DVD Player

John Summerfield debian at herakles.homelinux.org
Wed Dec 1 22:00:49 UTC 2004

On Wednesday 01 December 2004 23:22, Scott Talbot wrote:
>         Well I don't see much difference, If an item has patents, it is
> presumably not free.  Even though the patent holders have never even
> tried to start legal action on mp3 codecs anywhere, and have said that
> they have no intention of going after anyone, they also have not
> released them under GPL or any other "free" license.
> The fedora home page does have this to say on the subject though:
> "The goal of The Fedora Project is to work with the Linux community to
> build a complete, general purpose operating system exclusively from free
> software."
> Since mp3 is not free, redhat won't use it.  Presumably this would also
> apply to code that is copyrighted, but not patented too.

Disclaimer: IANAL.

There are three matters.
1. Trademarks. 
   Trademarks have to be enforced or they're lost. Australian companies have 
been making ugg boots for 30 years or so to my memory. Now some American 
company is claiming it as a trademark. I predict they'll lose if a court 
adjudicates, but of course the "infringers" may not have enough money to 
spend on it.

2. Patents.
   Patents require registration and renewal in all jurisdictions, and have a 
limited lifespan. Patents can be enforced discriminatorily: IBM can choose to 
not enforce patents against some people (say OSS developers) and go after 
others (say Bill). I would trust IBM to do just that, whereas I expect Bill 
will sue all.
   Note that most countries do not recognise software patents.

3. Copyright.
   In most jurisdictions, an author owns copyright unless his wok explicity 
denies this ("this work is in the public domain").
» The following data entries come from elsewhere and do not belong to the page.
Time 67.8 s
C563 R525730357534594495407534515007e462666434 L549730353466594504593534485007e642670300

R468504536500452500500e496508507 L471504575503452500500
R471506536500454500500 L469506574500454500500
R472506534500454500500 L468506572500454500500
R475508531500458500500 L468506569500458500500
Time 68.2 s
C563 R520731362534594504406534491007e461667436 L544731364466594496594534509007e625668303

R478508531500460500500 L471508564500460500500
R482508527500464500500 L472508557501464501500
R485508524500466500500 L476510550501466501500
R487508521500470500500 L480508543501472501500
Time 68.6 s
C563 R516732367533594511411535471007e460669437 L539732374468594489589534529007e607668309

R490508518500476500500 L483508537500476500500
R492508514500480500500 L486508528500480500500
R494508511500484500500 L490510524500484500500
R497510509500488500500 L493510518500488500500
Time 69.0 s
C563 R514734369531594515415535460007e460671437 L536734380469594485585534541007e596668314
The major exception is 
commissioned work: if I hire you to paint me a picture of Bill receiving a 
pie in the face, I own the copyright unless our contract says otherwise.
   In some jurisdictions (eg .de), copyright cannot be assigned. A copyright 
owner can impose restrictions on the use of his work: he permits its use 
under a licence.
   In public domain works, the author disclaims all rights of ownership. As I 
understand "public domain," I can take a public domain work and claim it 
(perhaps with minor modifications) as my own.

A complete work can have many copyright holders. Think of a performance by the 
Boston Pops Orchestra. The composer holds copyright on the score. Then 
arranger has copyright over the arrangement, Importantly, each performer 
(annd conductor) has copyright over her contribution. And if the performance 
is recorded, there are more copyrights there too.

It is copyright law that underpins all OSS licences.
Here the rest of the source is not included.